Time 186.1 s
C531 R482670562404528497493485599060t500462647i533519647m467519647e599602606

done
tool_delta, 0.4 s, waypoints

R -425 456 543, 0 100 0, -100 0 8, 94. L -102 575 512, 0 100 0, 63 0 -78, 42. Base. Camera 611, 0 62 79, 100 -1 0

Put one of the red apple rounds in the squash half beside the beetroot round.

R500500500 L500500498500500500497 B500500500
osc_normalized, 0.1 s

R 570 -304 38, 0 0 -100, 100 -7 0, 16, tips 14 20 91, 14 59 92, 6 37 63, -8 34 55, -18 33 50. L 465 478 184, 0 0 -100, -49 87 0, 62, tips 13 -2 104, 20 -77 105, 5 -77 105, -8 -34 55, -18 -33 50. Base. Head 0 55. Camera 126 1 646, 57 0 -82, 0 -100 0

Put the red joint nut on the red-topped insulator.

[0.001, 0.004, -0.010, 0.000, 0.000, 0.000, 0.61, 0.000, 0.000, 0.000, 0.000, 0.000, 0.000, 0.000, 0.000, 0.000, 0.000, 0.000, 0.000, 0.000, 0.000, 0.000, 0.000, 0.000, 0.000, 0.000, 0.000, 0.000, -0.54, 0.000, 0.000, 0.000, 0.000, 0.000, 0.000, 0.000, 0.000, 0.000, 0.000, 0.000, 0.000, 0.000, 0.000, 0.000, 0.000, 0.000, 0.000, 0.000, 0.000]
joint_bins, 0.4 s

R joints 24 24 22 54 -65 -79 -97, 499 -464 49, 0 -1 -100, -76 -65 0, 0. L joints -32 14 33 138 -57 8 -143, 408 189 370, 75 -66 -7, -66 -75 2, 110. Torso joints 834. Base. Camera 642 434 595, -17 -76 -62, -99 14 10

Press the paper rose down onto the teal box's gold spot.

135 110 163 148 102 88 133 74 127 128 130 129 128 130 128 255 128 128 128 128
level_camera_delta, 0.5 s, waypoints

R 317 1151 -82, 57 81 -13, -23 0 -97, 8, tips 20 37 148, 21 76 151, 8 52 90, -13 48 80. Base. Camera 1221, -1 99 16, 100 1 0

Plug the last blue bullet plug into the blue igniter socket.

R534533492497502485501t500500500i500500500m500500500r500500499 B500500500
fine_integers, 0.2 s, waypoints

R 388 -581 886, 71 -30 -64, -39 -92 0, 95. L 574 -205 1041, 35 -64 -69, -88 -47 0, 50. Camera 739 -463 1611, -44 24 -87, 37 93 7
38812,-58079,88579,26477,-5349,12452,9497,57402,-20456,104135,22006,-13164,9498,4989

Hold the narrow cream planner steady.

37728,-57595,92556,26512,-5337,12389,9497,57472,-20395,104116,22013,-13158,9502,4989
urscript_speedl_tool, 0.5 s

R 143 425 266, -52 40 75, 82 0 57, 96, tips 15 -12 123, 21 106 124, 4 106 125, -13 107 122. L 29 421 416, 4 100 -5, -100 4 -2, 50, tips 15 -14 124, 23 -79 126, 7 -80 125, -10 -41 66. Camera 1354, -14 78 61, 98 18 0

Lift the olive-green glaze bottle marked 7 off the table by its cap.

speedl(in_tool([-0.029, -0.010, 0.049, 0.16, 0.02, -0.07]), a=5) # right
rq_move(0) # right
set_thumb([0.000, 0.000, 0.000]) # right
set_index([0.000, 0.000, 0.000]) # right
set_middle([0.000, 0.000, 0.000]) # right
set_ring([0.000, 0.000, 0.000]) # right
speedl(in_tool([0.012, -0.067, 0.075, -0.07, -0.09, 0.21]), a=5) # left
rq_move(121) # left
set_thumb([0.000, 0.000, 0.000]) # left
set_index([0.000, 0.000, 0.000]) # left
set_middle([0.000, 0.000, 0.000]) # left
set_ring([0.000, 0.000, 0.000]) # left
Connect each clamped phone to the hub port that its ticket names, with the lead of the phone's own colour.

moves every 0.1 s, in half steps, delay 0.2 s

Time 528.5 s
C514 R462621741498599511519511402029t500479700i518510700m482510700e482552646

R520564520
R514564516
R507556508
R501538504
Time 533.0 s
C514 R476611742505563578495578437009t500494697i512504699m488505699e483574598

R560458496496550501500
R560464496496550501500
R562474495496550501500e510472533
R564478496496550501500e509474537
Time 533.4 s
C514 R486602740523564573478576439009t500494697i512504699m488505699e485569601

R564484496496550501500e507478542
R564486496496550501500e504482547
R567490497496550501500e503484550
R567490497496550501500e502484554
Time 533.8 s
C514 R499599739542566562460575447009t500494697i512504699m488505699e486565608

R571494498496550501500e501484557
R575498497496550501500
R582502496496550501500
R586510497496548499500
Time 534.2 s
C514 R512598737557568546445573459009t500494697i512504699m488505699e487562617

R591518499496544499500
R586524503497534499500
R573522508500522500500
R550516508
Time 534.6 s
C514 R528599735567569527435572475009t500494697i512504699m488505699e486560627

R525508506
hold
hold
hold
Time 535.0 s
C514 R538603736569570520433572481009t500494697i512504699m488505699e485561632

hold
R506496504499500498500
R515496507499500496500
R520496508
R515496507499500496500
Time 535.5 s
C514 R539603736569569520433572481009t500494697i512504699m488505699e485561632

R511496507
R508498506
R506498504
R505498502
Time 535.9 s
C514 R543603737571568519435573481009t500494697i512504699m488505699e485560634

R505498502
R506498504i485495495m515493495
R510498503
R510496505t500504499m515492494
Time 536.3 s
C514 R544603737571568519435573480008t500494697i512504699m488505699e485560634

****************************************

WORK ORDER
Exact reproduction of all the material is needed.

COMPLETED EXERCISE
Time 186.1 s
C531 R482670562404528497493485599060t500462647i533519647m467519647e599602606

done
tool_delta, 0.4 s, waypoints

R -425 456 543, 0 100 0, -100 0 8, 94. L -102 575 512, 0 100 0, 63 0 -78, 42. Base. Camera 611, 0 62 79, 100 -1 0

Put one of the red apple rounds in the squash half beside the beetroot round.

R500500500 L500500498500500500497 B500500500
osc_normalized, 0.1 s

R 570 -304 38, 0 0 -100, 100 -7 0, 16, tips 14 20 91, 14 59 92, 6 37 63, -8 34 55, -18 33 50. L 465 478 184, 0 0 -100, -49 87 0, 62, tips 13 -2 104, 20 -77 105, 5 -77 105, -8 -34 55, -18 -33 50. Base. Head 0 55. Camera 126 1 646, 57 0 -82, 0 -100 0

Put the red joint nut on the red-topped insulator.

[0.001, 0.004, -0.010, 0.000, 0.000, 0.000, 0.61, 0.000, 0.000, 0.000, 0.000, 0.000, 0.000, 0.000, 0.000, 0.000, 0.000, 0.000, 0.000, 0.000, 0.000, 0.000, 0.000, 0.000, 0.000, 0.000, 0.000, 0.000, -0.54, 0.000, 0.000, 0.000, 0.000, 0.000, 0.000, 0.000, 0.000, 0.000, 0.000, 0.000, 0.000, 0.000, 0.000, 0.000, 0.000, 0.000, 0.000, 0.000, 0.000]
joint_bins, 0.4 s

R joints 24 24 22 54 -65 -79 -97, 499 -464 49, 0 -1 -100, -76 -65 0, 0. L joints -32 14 33 138 -57 8 -143, 408 189 370, 75 -66 -7, -66 -75 2, 110. Torso joints 834. Base. Camera 642 434 595, -17 -76 -62, -99 14 10

Press the paper rose down onto the teal box's gold spot.

135 110 163 148 102 88 133 74 127 128 130 129 128 130 128 255 128 128 128 128
level_camera_delta, 0.5 s, waypoints

R 317 1151 -82, 57 81 -13, -23 0 -97, 8, tips 20 37 148, 21 76 151, 8 52 90, -13 48 80. Base. Camera 1221, -1 99 16, 100 1 0

Plug the last blue bullet plug into the blue igniter socket.

R534533492497502485501t500500500i500500500m500500500r500500499 B500500500
fine_integers, 0.2 s, waypoints

R 388 -581 886, 71 -30 -64, -39 -92 0, 95. L 574 -205 1041, 35 -64 -69, -88 -47 0, 50. Camera 739 -463 1611, -44 24 -87, 37 93 7
38812,-58079,88579,26477,-5349,12452,9497,57402,-20456,104135,22006,-13164,9498,4989

Hold the narrow cream planner steady.

37728,-57595,92556,26512,-5337,12389,9497,57472,-20395,104116,22013,-13158,9502,4989
urscript_speedl_tool, 0.5 s

R 143 425 266, -52 40 75, 82 0 57, 96, tips 15 -12 123, 21 106 124, 4 106 125, -13 107 122. L 29 421 416, 4 100 -5, -100 4 -2, 50, tips 15 -14 124, 23 -79 126, 7 -80 125, -10 -41 66. Camera 1354, -14 78 61, 98 18 0

Lift the olive-green glaze bottle marked 7 off the table by its cap.

speedl(in_tool([-0.029, -0.010, 0.049, 0.16, 0.02, -0.07]), a=5) # right
rq_move(0) # right
set_thumb([0.000, 0.000, 0.000]) # right
set_index([0.000, 0.000, 0.000]) # right
set_middle([0.000, 0.000, 0.000]) # right
set_ring([0.000, 0.000, 0.000]) # right
speedl(in_tool([0.012, -0.067, 0.075, -0.07, -0.09, 0.21]), a=5) # left
rq_move(121) # left
set_thumb([0.000, 0.000, 0.000]) # left
set_index([0.000, 0.000, 0.000]) # left
set_middle([0.000, 0.000, 0.000]) # left
set_ring([0.000, 0.000, 0.000]) # left
Connect each clamped phone to the hub port that its ticket names, with the lead of the phone's own colour.

moves every 0.1 s, in half steps, delay 0.2 s

Time 528.5 s
C514 R462621741498599511519511402029t500479700i518510700m482510700e482552646

R520564520
R514564516
R507556508
R501538504
Time 533.0 s
C514 R476611742505563578495578437009t500494697i512504699m488505699e483574598

R560458496496550501500
R560464496496550501500
R562474495496550501500e510472533
R564478496496550501500e509474537
Time 533.4 s
C514 R486602740523564573478576439009t500494697i512504699m488505699e485569601

R564484496496550501500e507478542
R564486496496550501500e504482547
R567490497496550501500e503484550
R567490497496550501500e502484554
Time 533.8 s
C514 R499599739542566562460575447009t500494697i512504699m488505699e486565608

R571494498496550501500e501484557
R575498497496550501500
R582502496496550501500
R586510497496548499500
Time 534.2 s
C514 R512598737557568546445573459009t500494697i512504699m488505699e487562617

R591518499496544499500
R586524503497534499500
R573522508500522500500
R550516508
Time 534.6 s
C514 R528599735567569527435572475009t500494697i512504699m488505699e486560627

R525508506
hold
hold
hold
Time 535.0 s
C514 R538603736569570520433572481009t500494697i512504699m488505699e485561632

hold
R506496504499500498500
R515496507499500496500
R520496508
R515496507499500496500
Time 535.5 s
C514 R539603736569569520433572481009t500494697i512504699m488505699e485561632

R511496507
R508498506
R506498504
R505498502
Time 535.9 s
C514 R543603737571568519435573481009t500494697i512504699m488505699e485560634

R505498502
R506498504i485495495m515493495
R510498503
R510496505t500504499m515492494
Time 536.3 s
C514 R544603737571568519435573480008t500494697i512504699m488505699e485560634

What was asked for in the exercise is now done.